Petabyte-chomping big sky telescope sucks down baby code
Beyond the MySQL frontier
Robert Heinlein was right to be worried. What if there really is a planet of giant, psychic, human-hating bugs out there, getting ready to hurl planet-busting rocks in our general direction? Surely we would want to know?
Luckily, big science projects such as the Large Synoptic Survey Telescope (LSST), which (when it's fully operational in 2016) will photograph the entire night sky repeatedly for 10 years, will be able to spot such genocidal asteroids - although asteroid-spotting is just one small part of the LSST's overall mission.
Two years ago we spoke to Jeff Kantor, LSST data management project manager, who described the project as "a proposed ground-based 6.7 meter effective diameter (8.4 meter primary mirror), 10 square-degree-field telescope that will provide digital imaging of faint astronomical objects across the entire sky, night after night."
I caught up with Jeff again a couple of weeks ago, and asked him how this highly ambitious project is progressing. "Very nicely" seems to be the crux of his answer.
It might not make for the most dramatic of headlines but given the scale and complexity of what's being developed, this in itself is a laudable achievement. In Jeff's words: "First, we have to process 6.4GB images every 15 seconds. As context, it would take 1,500 1080p HD monitors to display one image at full resolution.
"The images must go through a many-step pipeline in under a minute to detect transient phenomena, and then we have to notify the scientific community across the entire world about those phenomena. That will take a near real-time 3,000-core processing cluster, advanced parallel processing software, very sophisticated image processing and astronomical applications software, and gigabit/second networks.
"Next, we have to re-process all the images taken since the start of the survey every year for 10 years to generate astronomical catalogs, and before releasing them we need to quality assure the results."
That's about 5PB of image data/year, over 10 years, resulting in 50PB of image data and over 10PB of catalogs. The automated QA alone will require a 15,000-core cluster (for starters), parallel processing and database software, data mining and statistical analysis, and advanced astronomical software.

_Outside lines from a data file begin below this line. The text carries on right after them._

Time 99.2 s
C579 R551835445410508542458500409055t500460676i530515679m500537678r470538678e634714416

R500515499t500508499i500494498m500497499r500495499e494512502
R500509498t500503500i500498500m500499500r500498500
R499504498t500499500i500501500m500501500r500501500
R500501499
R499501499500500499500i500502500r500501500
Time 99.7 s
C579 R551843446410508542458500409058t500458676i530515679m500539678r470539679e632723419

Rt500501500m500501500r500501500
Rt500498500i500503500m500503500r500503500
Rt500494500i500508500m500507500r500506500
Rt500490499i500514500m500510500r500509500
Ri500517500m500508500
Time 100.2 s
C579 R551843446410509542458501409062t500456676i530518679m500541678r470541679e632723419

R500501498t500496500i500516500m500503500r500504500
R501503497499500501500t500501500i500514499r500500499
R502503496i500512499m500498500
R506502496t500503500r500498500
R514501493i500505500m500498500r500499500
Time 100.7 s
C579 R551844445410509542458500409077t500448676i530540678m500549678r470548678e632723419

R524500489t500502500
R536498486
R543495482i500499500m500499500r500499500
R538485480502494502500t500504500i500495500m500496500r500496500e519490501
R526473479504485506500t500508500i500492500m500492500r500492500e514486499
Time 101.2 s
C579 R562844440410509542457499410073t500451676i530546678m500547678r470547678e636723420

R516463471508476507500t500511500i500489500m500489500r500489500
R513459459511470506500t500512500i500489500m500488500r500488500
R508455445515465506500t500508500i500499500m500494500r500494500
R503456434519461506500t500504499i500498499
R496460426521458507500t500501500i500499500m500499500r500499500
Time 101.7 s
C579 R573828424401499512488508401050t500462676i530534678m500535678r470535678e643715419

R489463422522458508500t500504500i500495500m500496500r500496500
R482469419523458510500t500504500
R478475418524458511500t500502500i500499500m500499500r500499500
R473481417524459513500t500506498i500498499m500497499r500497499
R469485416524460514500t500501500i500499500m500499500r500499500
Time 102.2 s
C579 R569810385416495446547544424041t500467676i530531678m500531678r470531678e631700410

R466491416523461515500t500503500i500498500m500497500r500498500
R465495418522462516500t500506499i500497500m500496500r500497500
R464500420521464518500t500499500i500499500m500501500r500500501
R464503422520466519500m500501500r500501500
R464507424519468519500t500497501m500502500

They now have a prototype system of about 200,000 lines of C++ and Python representing most of the capability needed to run an astronomical survey of the magnitude typically done today. Next, they have to scale this up to support LSST volumes. According to Jeff: "We hope to have all of that functioning at about 20 per cent of LSST scale of the end of our R&D phase. We then have six years of construction and commissioning to 'bullet-proof' and improve it, and to test it out with the real telescope and camera."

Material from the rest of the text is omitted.